Tip: We need to use the binomial distribution to find probabilities associated with numbers of successful (or failing) outcomes in which we do not know for certain the trials on which the successes (or failures) occur
Mean: \(\mu = np\)
Standard deviation: \(\sigma = \sqrt{np(1-p)}\)
Observations that are more than 2 standard deviations away from the mean are considered unusual:
Unusual if outside of \(\mu - 2\sigma\) and \(\mu + 2\sigma\)
Shape of Binomial Distribution
- For \(p < 0.5\): skew to the left
- For \(p > 0.5\): skew to the right
- For \(p = 0.5\): symmetric (centered at \(\mu\))
- For large \(n\), if \(np \geq 10\) and \(n(1-p) \geq 10\), the graph is approximately bell-shaped.

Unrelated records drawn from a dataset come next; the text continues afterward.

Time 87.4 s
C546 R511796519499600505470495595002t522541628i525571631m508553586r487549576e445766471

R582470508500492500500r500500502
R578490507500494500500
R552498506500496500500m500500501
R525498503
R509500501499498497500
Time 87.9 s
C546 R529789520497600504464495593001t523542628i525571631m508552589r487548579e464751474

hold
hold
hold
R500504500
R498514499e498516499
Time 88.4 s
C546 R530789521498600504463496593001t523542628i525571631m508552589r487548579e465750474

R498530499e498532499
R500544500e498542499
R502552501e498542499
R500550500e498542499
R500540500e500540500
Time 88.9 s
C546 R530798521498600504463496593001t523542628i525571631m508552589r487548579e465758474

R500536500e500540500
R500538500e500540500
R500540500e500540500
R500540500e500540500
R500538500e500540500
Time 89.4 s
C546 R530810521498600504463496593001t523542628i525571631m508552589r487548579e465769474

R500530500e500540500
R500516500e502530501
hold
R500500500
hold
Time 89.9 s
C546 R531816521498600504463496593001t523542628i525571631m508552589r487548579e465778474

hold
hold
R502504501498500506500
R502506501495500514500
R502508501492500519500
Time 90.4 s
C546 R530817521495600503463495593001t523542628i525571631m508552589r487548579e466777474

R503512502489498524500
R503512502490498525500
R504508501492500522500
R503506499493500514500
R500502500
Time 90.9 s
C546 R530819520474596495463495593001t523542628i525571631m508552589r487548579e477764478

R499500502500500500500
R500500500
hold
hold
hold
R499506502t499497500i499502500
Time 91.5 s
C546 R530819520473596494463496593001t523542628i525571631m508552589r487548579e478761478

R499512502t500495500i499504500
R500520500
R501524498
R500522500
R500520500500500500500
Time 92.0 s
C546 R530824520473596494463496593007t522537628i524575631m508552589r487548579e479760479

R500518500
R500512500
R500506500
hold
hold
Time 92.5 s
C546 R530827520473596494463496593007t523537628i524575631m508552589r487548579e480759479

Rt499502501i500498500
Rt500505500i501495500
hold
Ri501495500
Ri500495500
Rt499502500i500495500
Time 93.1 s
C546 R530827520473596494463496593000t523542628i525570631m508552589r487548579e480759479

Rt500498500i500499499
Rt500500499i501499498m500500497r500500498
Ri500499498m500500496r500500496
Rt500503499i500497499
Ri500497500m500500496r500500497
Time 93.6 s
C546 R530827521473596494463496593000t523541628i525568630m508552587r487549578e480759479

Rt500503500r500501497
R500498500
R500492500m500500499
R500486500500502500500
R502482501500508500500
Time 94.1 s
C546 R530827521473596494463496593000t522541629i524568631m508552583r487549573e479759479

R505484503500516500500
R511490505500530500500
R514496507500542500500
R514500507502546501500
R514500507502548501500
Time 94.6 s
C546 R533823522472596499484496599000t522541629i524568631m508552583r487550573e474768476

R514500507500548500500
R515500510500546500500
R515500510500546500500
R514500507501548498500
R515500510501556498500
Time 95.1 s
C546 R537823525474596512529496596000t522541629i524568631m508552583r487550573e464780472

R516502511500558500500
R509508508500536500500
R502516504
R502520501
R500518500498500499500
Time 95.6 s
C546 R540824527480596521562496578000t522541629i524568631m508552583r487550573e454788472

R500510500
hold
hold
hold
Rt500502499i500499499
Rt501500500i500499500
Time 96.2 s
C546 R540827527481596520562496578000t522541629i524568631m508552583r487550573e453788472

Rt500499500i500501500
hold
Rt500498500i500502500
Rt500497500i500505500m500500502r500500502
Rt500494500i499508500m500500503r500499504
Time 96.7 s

(Generated using online app https://istats.shinyapps.io/BinomialDist/)
Using R
For \(P(X = k)\):
dbinom(k, n, p)For \(P(X \leq k) = P(X < k+1) = P(X = 0) + P(X = 1) + \cdots + P(X = k)\):
pbinom(k, n, p, lower.tail = TRUE)(thelower.tail = TRUEcan be omitted)For \(P(X > k) = P(X \geq k+1) = 1 - P(X \leq k) = P(X = k+1) + \cdots + P(X = n)\):
pbinom(k, n, p, lower.tail = FALSE)For \(n!\):
factorial(n)For \(\binom{n}{k}\):
choose(n, k)
2.3.4 Solved Exercises
Exercise 1 How many ways can we select 3 volunteers from a group of 8?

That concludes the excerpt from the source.